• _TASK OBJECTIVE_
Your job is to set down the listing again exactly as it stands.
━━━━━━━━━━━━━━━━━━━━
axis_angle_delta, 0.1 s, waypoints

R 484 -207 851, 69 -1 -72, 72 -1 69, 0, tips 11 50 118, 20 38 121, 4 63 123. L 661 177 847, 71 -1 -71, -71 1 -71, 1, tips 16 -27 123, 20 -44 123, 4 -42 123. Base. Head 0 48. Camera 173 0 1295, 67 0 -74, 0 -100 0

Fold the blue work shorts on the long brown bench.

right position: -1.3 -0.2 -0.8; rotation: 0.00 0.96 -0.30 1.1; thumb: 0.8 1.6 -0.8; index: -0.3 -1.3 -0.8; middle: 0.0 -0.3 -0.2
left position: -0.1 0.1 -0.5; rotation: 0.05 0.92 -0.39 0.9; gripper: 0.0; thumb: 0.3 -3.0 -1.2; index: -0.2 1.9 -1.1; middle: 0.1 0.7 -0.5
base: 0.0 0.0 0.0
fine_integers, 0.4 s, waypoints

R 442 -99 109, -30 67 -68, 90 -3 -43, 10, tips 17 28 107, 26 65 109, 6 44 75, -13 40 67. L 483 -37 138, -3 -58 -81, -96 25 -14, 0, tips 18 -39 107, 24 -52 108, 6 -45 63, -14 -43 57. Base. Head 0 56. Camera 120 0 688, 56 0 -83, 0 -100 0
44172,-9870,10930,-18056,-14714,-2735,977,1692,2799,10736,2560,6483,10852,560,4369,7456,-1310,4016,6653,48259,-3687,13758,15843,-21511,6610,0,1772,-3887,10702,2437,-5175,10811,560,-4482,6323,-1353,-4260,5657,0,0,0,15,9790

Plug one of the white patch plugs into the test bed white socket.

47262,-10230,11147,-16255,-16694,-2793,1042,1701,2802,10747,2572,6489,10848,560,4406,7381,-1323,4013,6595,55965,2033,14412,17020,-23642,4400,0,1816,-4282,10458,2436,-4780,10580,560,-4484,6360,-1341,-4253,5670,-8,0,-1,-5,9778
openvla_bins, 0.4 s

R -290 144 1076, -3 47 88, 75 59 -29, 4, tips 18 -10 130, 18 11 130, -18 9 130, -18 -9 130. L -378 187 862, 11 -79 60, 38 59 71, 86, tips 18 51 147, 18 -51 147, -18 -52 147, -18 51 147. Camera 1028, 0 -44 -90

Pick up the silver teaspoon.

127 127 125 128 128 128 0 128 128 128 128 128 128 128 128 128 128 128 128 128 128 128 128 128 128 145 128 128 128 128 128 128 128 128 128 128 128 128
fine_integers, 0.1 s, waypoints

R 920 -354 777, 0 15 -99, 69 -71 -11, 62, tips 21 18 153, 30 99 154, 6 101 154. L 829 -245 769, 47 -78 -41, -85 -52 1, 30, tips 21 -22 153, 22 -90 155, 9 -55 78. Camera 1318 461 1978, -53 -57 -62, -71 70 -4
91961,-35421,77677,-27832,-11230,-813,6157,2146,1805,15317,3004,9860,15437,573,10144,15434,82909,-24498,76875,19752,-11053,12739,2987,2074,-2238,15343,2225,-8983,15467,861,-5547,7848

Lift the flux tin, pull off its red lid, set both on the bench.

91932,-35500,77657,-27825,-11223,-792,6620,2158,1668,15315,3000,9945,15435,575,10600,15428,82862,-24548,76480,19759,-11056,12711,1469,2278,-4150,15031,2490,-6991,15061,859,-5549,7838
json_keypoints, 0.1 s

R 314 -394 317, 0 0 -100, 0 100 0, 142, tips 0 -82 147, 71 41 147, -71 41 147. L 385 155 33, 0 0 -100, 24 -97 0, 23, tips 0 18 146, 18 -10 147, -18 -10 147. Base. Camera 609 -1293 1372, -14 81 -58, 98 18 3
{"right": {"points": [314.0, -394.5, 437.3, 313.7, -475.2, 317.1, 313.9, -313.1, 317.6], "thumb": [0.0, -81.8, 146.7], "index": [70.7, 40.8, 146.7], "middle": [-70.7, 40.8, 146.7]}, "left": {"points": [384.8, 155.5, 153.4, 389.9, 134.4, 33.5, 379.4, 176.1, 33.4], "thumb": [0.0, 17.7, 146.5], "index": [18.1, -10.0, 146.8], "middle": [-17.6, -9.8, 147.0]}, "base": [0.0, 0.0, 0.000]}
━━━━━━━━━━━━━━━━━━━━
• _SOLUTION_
axis_angle_delta, 0.1 s, waypoints

R 484 -207 851, 69 -1 -72, 72 -1 69, 0, tips 11 50 118, 20 38 121, 4 63 123. L 661 177 847, 71 -1 -71, -71 1 -71, 1, tips 16 -27 123, 20 -44 123, 4 -42 123. Base. Head 0 48. Camera 173 0 1295, 67 0 -74, 0 -100 0

Fold the blue work shorts on the long brown bench.

right position: -1.3 -0.2 -0.8; rotation: 0.00 0.96 -0.30 1.1; thumb: 0.8 1.6 -0.8; index: -0.3 -1.3 -0.8; middle: 0.0 -0.3 -0.2
left position: -0.1 0.1 -0.5; rotation: 0.05 0.92 -0.39 0.9; gripper: 0.0; thumb: 0.3 -3.0 -1.2; index: -0.2 1.9 -1.1; middle: 0.1 0.7 -0.5
base: 0.0 0.0 0.0
fine_integers, 0.4 s, waypoints

R 442 -99 109, -30 67 -68, 90 -3 -43, 10, tips 17 28 107, 26 65 109, 6 44 75, -13 40 67. L 483 -37 138, -3 -58 -81, -96 25 -14, 0, tips 18 -39 107, 24 -52 108, 6 -45 63, -14 -43 57. Base. Head 0 56. Camera 120 0 688, 56 0 -83, 0 -100 0
44172,-9870,10930,-18056,-14714,-2735,977,1692,2799,10736,2560,6483,10852,560,4369,7456,-1310,4016,6653,48259,-3687,13758,15843,-21511,6610,0,1772,-3887,10702,2437,-5175,10811,560,-4482,6323,-1353,-4260,5657,0,0,0,15,9790

Plug one of the white patch plugs into the test bed white socket.

47262,-10230,11147,-16255,-16694,-2793,1042,1701,2802,10747,2572,6489,10848,560,4406,7381,-1323,4013,6595,55965,2033,14412,17020,-23642,4400,0,1816,-4282,10458,2436,-4780,10580,560,-4484,6360,-1341,-4253,5670,-8,0,-1,-5,9778
openvla_bins, 0.4 s

R -290 144 1076, -3 47 88, 75 59 -29, 4, tips 18 -10 130, 18 11 130, -18 9 130, -18 -9 130. L -378 187 862, 11 -79 60, 38 59 71, 86, tips 18 51 147, 18 -51 147, -18 -52 147, -18 51 147. Camera 1028, 0 -44 -90

Pick up the silver teaspoon.

127 127 125 128 128 128 0 128 128 128 128 128 128 128 128 128 128 128 128 128 128 128 128 128 128 145 128 128 128 128 128 128 128 128 128 128 128 128
fine_integers, 0.1 s, waypoints

R 920 -354 777, 0 15 -99, 69 -71 -11, 62, tips 21 18 153, 30 99 154, 6 101 154. L 829 -245 769, 47 -78 -41, -85 -52 1, 30, tips 21 -22 153, 22 -90 155, 9 -55 78. Camera 1318 461 1978, -53 -57 -62, -71 70 -4
91961,-35421,77677,-27832,-11230,-813,6157,2146,1805,15317,3004,9860,15437,573,10144,15434,82909,-24498,76875,19752,-11053,12739,2987,2074,-2238,15343,2225,-8983,15467,861,-5547,7848

Lift the flux tin, pull off its red lid, set both on the bench.

91932,-35500,77657,-27825,-11223,-792,6620,2158,1668,15315,3000,9945,15435,575,10600,15428,82862,-24548,76480,19759,-11056,12711,1469,2278,-4150,15031,2490,-6991,15061,859,-5549,7838
json_keypoints, 0.1 s

R 314 -394 317, 0 0 -100, 0 100 0, 142, tips 0 -82 147, 71 41 147, -71 41 147. L 385 155 33, 0 0 -100, 24 -97 0, 23, tips 0 18 146, 18 -10 147, -18 -10 147. Base. Camera 609 -1293 1372, -14 81 -58, 98 18 3
{"right": {"points": [314.0, -394.5, 437.3, 313.7, -475.2, 317.1, 313.9, -313.1, 317.6], "thumb": [0.0, -81.8, 146.7], "index": [70.7, 40.8, 146.7], "middle": [-70.7, 40.8, 146.7]}, "left": {"points": [384.8, 155.5, 153.4, 389.9, 134.4, 33.5, 379.4, 176.1, 33.4], "thumb": [0.0, 17.7, 146.5], "index": [18.1, -10.0, 146.8], "middle": [-17.6, -9.8, 147.0]}, "base": [0.0, 0.0, 0.000]}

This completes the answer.